Nunca Deixe de Lembrar – um épico moderno sobre guerra, arte e política

A Vida dos Outros (Das Leben der Anderen), filme do diretor alemão Florian Henckel von Donnersmarck, ganhou o Oscar de Melhor Filme Estrangeiro na premiação de 2007. O prestígio o catapultou para o hollywoodiano O Turista (The Tourist, 2010), estrelado por Angelina Jolie e Johnny Depp, uma decepção em muitos aspectos. Em seguida o cineasta retornou ao seu país, retomando o tema de seu filme anterior, rendendo uma nova indicação ao Oscar de Filme Estrangeiro e também ao prêmio de Melhor Fotografia.

Nunca Deixe de Lembrar (Werk ohne Autor, 2018), embora não tenha levado nenhuma estatueta, alcança praticamente o mesmo nível de A Vida dos Outros. Um novo ensaio de como as consequências da Segunda Guerra Mundial, com a divisão da Alemanha, alterou as vidas de pessoas comuns, deixando cicatrizes profundas em suas almas.

Inspirado na história do pintor alemão Gerhard Richter, que o apontou como uma adaptação grosseiramente distorcida de sua vida, o filme mostra a trajetória de vida de Kurt Barnet (Tom Schilling) ao longo de décadas, iniciando como uma criança de seis anos na Alemanha de 1937, pré-segunda guerra, sob o domínio de Hitler. Em uma visita ao museu de arte acompanhado por sua jovem tia, Elisabeth (Saskia Rosendahl), o garoto já é apresentado ao que será o grande embate de sua vida. Já influenciado pelo nacional socialismo nazista e suas ideologias, o guia apresenta as obras desprezando a arte moderna, individualista, e enaltecendo o que ficaria conhecido como arte socialista, voltada para a representação realística do povo como uma massa homogênea.

Essa discussão, introduzida nas primeiras cenas, será um dos temas centrais do filme, sendo abordada várias vezes ao longo das 3h de duração do longa. Parece muito, mas o espectador mal percebe o tempo passando. Frente a minisséries cujo propósito parece apenas elastecer os episódios para encaixar no formato, sem que tenha necessariamente conteúdo a acrescentar, um filme de três horas é preferível a seis episódios televisivos curtos mas irrelevantes.

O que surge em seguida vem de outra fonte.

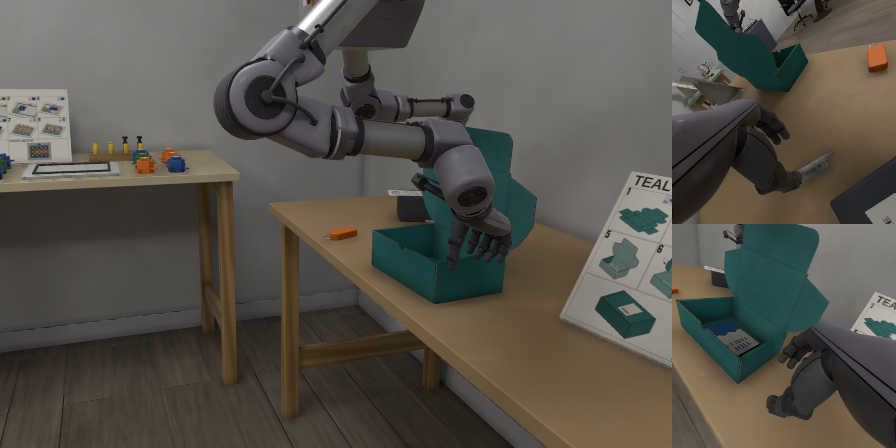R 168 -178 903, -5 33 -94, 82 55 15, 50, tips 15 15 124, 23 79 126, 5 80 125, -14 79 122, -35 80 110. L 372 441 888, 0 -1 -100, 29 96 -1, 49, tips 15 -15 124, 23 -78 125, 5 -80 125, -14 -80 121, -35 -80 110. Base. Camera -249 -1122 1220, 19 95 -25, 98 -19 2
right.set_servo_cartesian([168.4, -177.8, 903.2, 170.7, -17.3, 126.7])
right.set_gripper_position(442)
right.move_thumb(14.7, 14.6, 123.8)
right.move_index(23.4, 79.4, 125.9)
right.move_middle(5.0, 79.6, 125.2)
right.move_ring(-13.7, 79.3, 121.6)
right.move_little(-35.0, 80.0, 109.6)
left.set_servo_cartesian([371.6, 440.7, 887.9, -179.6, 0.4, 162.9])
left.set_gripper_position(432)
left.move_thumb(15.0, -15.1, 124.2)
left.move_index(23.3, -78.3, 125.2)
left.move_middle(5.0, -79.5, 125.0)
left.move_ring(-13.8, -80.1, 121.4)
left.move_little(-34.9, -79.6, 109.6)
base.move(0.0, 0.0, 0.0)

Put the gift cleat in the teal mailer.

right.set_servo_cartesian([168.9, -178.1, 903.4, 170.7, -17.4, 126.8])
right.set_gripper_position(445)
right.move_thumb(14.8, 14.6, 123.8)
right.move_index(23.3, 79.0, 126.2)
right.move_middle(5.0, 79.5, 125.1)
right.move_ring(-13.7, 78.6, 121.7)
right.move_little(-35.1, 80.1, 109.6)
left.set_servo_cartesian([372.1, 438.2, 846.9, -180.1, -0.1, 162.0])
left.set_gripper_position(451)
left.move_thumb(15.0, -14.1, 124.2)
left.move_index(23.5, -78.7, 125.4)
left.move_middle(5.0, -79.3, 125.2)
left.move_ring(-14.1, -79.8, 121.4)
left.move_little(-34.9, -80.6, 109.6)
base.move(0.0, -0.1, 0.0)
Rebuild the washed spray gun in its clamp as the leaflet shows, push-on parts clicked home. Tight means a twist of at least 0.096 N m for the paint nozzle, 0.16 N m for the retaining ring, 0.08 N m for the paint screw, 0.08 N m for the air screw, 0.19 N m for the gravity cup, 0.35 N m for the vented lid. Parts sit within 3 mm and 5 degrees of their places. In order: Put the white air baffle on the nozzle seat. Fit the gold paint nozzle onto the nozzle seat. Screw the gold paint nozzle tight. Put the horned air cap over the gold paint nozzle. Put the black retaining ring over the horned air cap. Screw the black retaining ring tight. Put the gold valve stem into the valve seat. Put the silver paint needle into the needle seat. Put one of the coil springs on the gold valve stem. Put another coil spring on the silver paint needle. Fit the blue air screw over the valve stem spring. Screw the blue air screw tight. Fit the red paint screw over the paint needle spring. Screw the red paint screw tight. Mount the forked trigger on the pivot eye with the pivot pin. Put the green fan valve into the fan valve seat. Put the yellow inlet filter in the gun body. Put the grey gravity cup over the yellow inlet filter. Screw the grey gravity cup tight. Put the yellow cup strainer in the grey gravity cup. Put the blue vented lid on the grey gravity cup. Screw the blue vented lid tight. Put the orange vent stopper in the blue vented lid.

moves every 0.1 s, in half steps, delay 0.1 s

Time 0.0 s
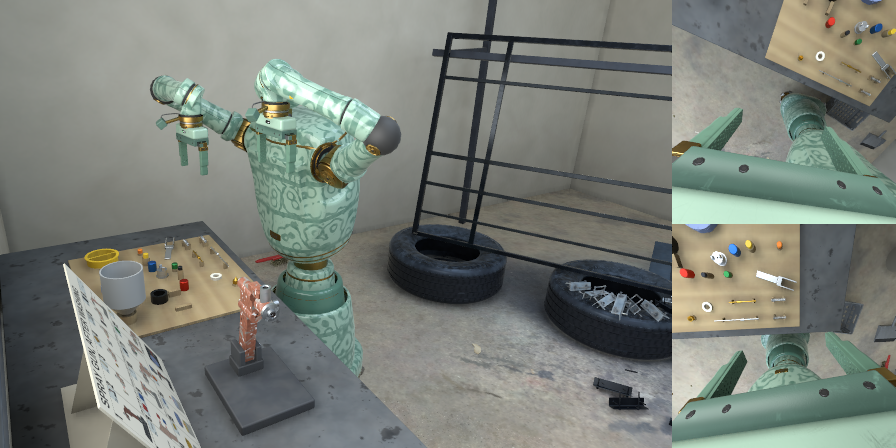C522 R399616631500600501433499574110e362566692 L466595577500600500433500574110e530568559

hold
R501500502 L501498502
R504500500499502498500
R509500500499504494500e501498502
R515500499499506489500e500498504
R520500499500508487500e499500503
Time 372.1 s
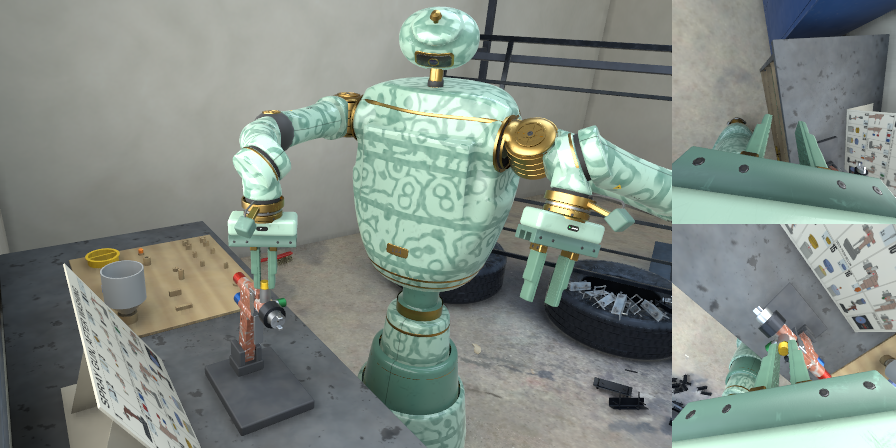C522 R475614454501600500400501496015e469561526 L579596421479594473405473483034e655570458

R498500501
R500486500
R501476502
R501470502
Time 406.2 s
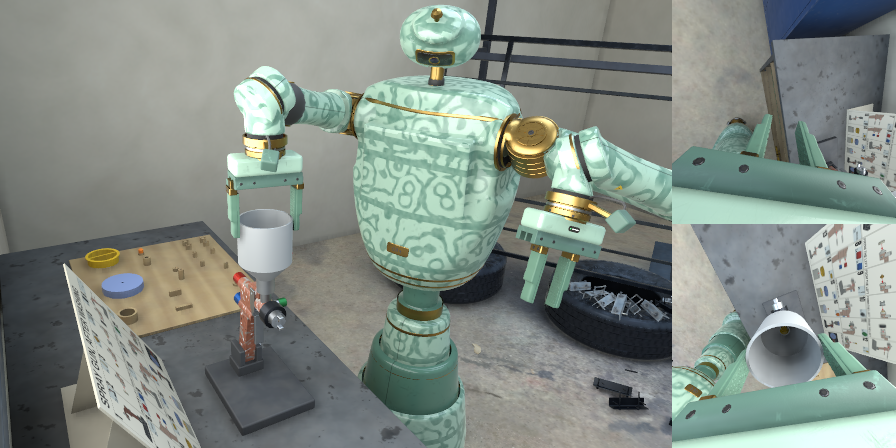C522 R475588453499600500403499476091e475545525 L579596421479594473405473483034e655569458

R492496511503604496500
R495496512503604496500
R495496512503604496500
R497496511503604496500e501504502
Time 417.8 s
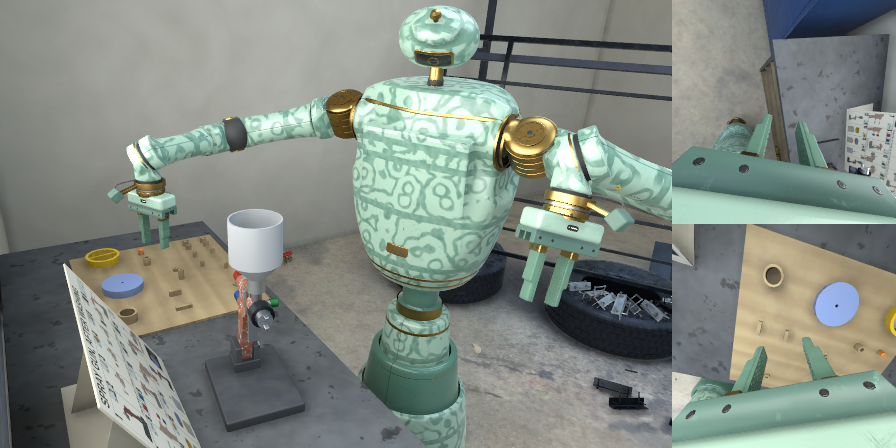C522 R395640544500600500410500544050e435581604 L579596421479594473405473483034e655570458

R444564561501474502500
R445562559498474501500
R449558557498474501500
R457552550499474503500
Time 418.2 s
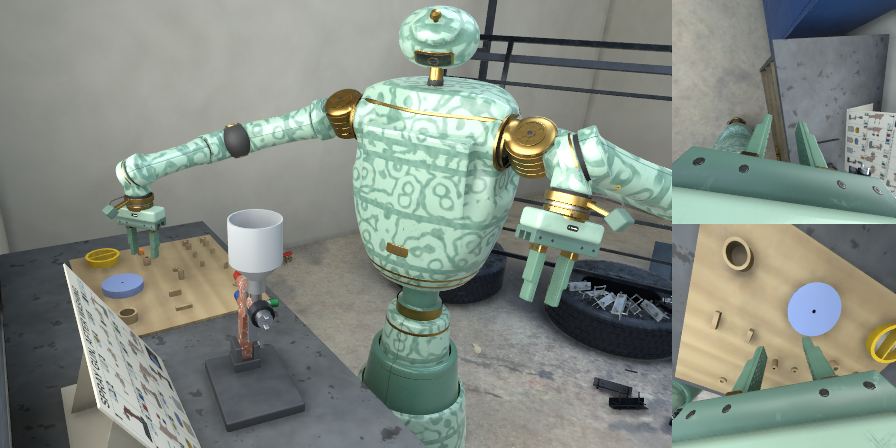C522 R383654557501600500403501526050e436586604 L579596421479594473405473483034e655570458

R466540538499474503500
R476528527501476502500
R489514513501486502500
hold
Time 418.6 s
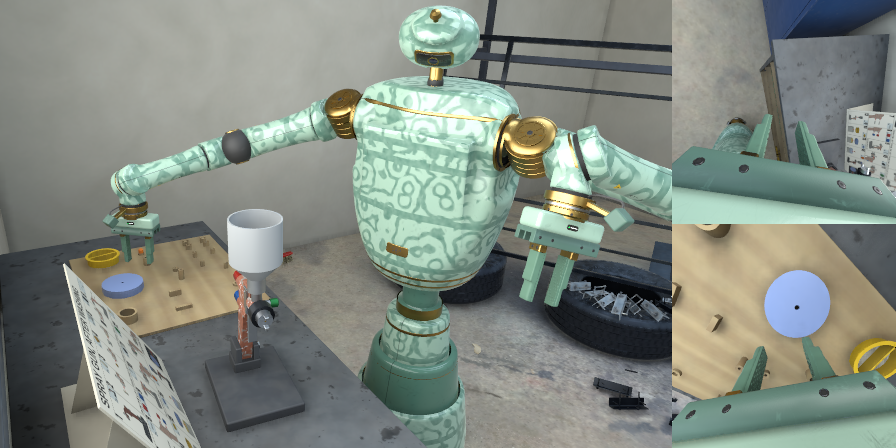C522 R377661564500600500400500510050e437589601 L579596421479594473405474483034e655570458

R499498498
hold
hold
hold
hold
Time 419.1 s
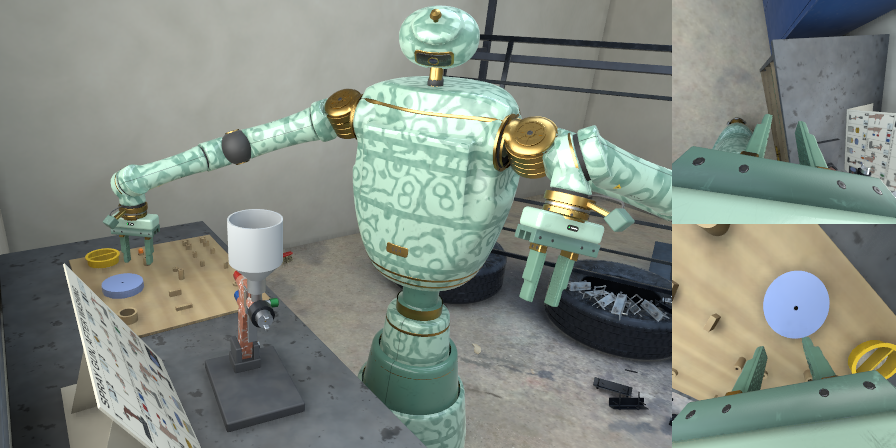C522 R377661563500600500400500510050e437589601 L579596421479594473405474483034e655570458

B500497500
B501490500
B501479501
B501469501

A vida de Kurt e sua família começa a se desmontar à medida em que o nazismo ascende. Sua tia, ao apresentar problemas mentais, é levada para o programa de esterilização do Reich, os irmãos dela se alistam no exército e o pai do futuro artista se vê obrigado a se filiar ao partido nazista para garantir o emprego. Se a derrota de Hitler com o fim da guerra parecia um sinal de melhora para a família, acontece fatalmente o oposto. Os irmãos de Elisabeth são mortos em batalha e o pai, por ter feito parte do partido, não consegue posição como professor, restando se tornar faxineiro.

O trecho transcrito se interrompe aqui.